No — it is the foundation but not the full package. You also need: a complete Product Information File, a designated Israeli Responsible Person, substance-compliance verification against Annexes II–VI of EU Regulation 1223/2009, Hebrew labelling, and a filed notification with the Ministry of Health Pharmaceutical Division. The CPNP record is the EU evidence; the Israeli notification is the Israeli filing.
What is a Responsible Person and who can act as one?
A Responsible Person (RP) is a legal or natural person established in Israel, named on the product label, who carries legal responsibility for the product's compliance, PIF maintenance, Ministry of Health notification, cosmetovigilance, and any recall. For an imported brand, the importer in Israel typically acts as the RP; the role can also be contracted to a specialist regulatory-services firm. The RP must be Israeli-established and reachable by regulators.
What goes into a Product Information File?
Under EU Regulation 1223/2009, the PIF must contain: product description and identity, a Cosmetic Product Safety Report (CPSR) from a qualified safety assessor, manufacturing method with ISO 22716 GMP declaration, full INCI ingredient list, evidence supporting any functional or benefit claims, evidence of any claimed effects (SPF, anti-ageing, etc.), data on any serious undesirable effects, and an animal-testing statement where relevant. The PIF is kept by the RP and produced on inspection, not submitted at import.
Which cosmetic ingredients are prohibited in Israel?
Israel applies the substantive lists from EU Regulation 1223/2009. Annex II lists over 1,600 prohibited substances (including certain heavy metals, some preservatives, hydroquinone in leave-on products, and many dyes). Annex III lists restricted substances allowed only within concentration limits and with specific warnings. Annexes IV–VI list permitted colourants, preservatives, and UV filters. A product whose formulation passes these Annexes — as evidenced by its CPNP record and PIF — passes the Israeli substance-compliance test.
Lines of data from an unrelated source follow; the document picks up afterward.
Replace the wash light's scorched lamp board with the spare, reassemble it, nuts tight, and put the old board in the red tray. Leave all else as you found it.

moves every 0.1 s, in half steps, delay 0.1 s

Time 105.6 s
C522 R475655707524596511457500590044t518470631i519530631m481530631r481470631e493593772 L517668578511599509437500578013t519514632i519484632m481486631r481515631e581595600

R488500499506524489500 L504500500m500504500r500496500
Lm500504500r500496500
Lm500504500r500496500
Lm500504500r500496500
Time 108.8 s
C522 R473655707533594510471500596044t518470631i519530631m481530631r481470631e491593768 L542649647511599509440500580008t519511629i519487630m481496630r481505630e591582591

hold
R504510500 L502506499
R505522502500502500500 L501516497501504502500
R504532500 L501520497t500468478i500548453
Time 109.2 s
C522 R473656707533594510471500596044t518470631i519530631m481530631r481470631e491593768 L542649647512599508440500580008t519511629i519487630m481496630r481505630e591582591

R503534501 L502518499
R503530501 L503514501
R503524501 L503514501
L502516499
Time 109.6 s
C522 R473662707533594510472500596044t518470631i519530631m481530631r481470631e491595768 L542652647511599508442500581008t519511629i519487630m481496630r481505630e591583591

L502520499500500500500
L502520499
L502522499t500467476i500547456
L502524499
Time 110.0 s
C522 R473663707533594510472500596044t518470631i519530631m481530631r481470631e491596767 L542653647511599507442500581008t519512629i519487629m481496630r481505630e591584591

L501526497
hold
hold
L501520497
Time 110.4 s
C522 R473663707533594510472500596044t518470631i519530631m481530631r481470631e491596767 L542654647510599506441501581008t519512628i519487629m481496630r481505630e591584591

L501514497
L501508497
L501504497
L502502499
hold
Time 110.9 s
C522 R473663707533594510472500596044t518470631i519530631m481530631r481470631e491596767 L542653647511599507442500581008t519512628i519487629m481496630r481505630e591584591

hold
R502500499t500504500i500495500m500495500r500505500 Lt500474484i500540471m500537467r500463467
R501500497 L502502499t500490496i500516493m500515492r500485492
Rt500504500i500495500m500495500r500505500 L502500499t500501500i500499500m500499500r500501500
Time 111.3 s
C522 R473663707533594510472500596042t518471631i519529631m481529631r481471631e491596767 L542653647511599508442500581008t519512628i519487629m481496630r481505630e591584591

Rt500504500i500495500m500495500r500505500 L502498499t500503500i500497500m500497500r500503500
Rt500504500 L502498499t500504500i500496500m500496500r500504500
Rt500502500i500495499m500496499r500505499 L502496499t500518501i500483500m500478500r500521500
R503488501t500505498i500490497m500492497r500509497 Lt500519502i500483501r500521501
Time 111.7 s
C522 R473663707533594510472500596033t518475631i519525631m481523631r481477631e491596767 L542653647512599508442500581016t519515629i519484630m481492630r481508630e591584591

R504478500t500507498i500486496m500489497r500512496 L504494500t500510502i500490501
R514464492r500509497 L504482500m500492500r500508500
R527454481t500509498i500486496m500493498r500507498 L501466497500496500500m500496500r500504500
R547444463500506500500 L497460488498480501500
Is Hebrew labelling mandatory on cosmetics?
Yes. The product name and function, warnings, usage instructions, and Responsible Person contact information must appear in Hebrew. The INCI ingredients list is permitted in Latin script as per international INCI convention. Labelling may be applied at origin or at an Israeli bonded warehouse through overstickering — smaller brands typically oversticker to preserve inventory flexibility; larger volumes justify pre-printed Hebrew packaging at origin.
What is Cosmetovigilance?
Cosmetovigilance is the structured monitoring of serious undesirable effects (SUE) reported after a cosmetic product is placed on market. The Responsible Person must collect, evaluate, and — when a SUE is confirmed — notify the Ministry of Health. If a pattern emerges, the Ministry can order product withdrawal or recall. It mirrors the EU Cosmetovigilance requirement under Article 23 of Regulation 1223/2009.
Source: Ministry of Health — Pharmaceutical Division, cosmetics notification regime (effective 1 January 2025); EU Regulation (EC) 1223/2009 on cosmetic products and annexes II–VI; ISO 22716 Good Manufacturing Practices for cosmetics; CPNP (Cosmetic Product Notification Portal) — European Commission; Israeli Ministry of Economy import guide (gov.il).